Pharmacovigilance as a discipline should not be confined to regulatory compliance. Leading life sciences companies are using it to shape a number of strategic priorities, from M&A decisions to product innovation.

Compliance activities consume so much budget and so many resources that it is in companies’ best interests that they be able to exploit those investments to greater strategic advantage. It is the same with pharmacovigilance, whose reach as a discipline is fast extending beyond its immediate purpose.

If safety is a huge and growing concern for regulators and consumers—nowadays reflected in increased audits and inspections—doesn’t it make sense that safety should also become a source of product selection, differentiation, and R&D focus? Certainly, pharmacovigilance is touching more and more parts of life sciences organizations—as well as their international operations including affiliates—by spanning multiple functions.

At today’s life sciences organizations, the breaking down of silos and the establishment of greater collaboration between pharmacovigilance operations and quality operations is more and more a priority, and it’s becoming evident that responsibility for the monitoring of safety and associated systems has to be shared by an increasingly diverse range of stakeholders.

Greater Role in Due Diligence

Pharmacovigilance also has a bearing on risk–benefit balancing and related decisions, as fuller discussions take into account a drug’s wider impact—not just its immediate effect—on patients, its cost, and how effective it is relative to what else is on the market.

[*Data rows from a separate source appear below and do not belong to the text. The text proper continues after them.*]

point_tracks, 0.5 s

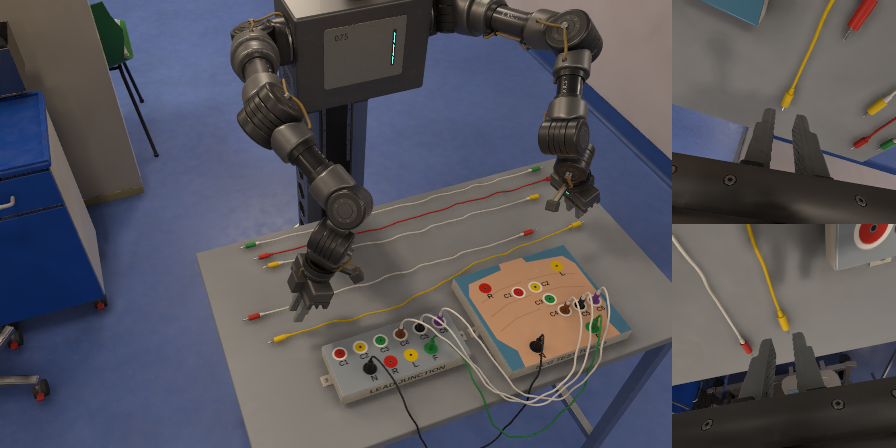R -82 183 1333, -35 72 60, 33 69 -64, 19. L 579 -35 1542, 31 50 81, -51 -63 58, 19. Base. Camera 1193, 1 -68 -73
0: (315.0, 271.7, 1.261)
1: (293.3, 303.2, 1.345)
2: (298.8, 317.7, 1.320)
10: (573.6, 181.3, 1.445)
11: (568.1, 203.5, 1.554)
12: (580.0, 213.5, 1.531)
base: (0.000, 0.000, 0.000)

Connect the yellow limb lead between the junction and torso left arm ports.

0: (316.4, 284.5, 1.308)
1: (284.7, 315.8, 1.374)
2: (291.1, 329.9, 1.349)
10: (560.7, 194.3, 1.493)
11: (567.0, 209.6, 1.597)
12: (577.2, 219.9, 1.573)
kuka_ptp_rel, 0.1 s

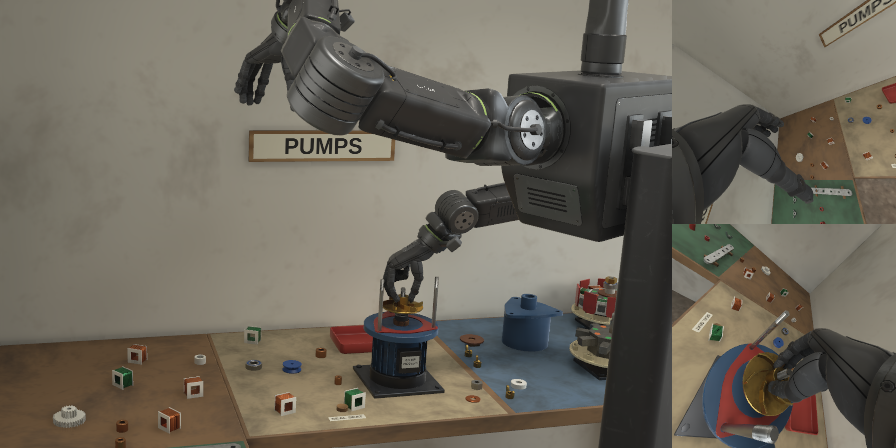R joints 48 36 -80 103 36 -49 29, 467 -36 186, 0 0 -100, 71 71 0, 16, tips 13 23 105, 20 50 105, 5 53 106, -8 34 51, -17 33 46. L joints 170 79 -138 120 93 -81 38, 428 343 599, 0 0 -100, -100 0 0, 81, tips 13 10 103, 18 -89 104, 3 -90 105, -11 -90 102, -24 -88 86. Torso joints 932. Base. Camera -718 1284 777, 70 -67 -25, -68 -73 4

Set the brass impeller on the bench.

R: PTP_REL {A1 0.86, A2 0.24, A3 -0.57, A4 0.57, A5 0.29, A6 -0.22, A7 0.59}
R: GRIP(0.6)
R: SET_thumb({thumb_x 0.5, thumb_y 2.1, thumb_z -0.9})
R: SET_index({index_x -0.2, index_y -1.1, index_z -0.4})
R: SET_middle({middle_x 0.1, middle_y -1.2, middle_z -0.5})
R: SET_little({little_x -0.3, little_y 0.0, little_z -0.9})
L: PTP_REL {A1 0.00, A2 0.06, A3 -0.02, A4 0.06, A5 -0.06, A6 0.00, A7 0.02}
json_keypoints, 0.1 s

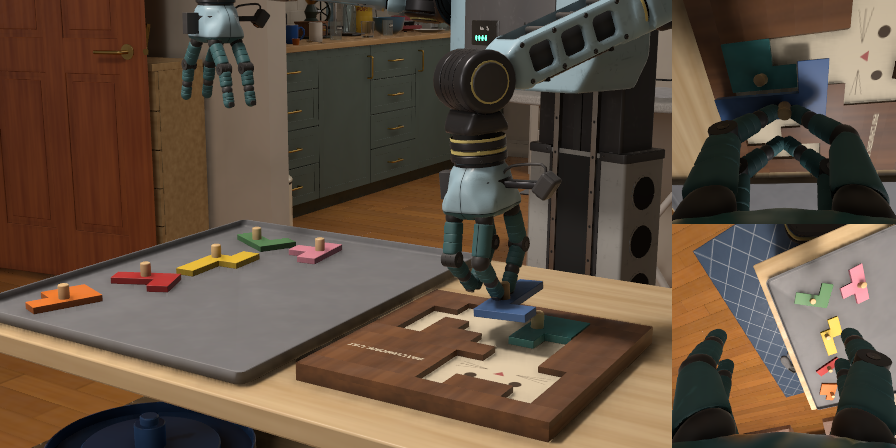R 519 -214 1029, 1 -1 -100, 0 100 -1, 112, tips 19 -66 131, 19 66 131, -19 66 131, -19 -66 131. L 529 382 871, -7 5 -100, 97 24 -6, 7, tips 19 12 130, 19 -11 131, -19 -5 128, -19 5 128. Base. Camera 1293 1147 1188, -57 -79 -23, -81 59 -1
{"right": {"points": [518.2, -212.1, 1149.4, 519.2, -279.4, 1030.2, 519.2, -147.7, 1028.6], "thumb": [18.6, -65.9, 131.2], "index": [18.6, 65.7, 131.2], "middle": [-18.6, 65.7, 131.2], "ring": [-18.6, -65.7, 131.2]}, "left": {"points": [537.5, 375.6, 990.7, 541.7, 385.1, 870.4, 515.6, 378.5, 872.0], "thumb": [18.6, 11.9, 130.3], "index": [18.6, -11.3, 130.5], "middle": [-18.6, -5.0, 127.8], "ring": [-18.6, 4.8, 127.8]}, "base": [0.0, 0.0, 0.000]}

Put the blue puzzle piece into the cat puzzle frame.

Companies are now more and more bringing in safety experts earlier in their M&A decisions so they can better assess the safety credentials of target products and their companies—in a recognition that poor choices could cost their business more than they would stand to gain in new sales. In time and as a result, we’re likely to see pharmacovigilance having a more formal and more prominent seat in the due diligence process.

When safety is seen as a strength, increased market potential could result. For example, Biogen recently had its first product approved for an orphan indication (nusinersen as a treatment for spinal muscular atrophy) because the drug’s safety profile was superior to that of the product that had been approved earlier. That approval gave nusinersen a superior risk–benefit profile.

Amicus, meanwhile, has been granted approval for an oral drug—Galafold—for treating Fabry disease. The product turns out to be easier to tolerate and to have fewer side effects compared with already approved and marketed IV treatments.

Integral Part of Clinical Development

Safety is becoming an interesting area for differentiation, then, when all other factors are equal. That in turn requires that pharmacovigilance and medical safety become integral parts of the clinical development plan, with implications for reach, integration, and management systems—and for pharmacovigilance skills.

Leaders in the discipline now have to equip themselves with the relevant business skills so that they become able to play full roles in clinical risk–benefit decision making. And to support the evolution of a pharmacovigilance department with an integral role in R&D, they’ll also have to develop higher-level visions and strategic overviews.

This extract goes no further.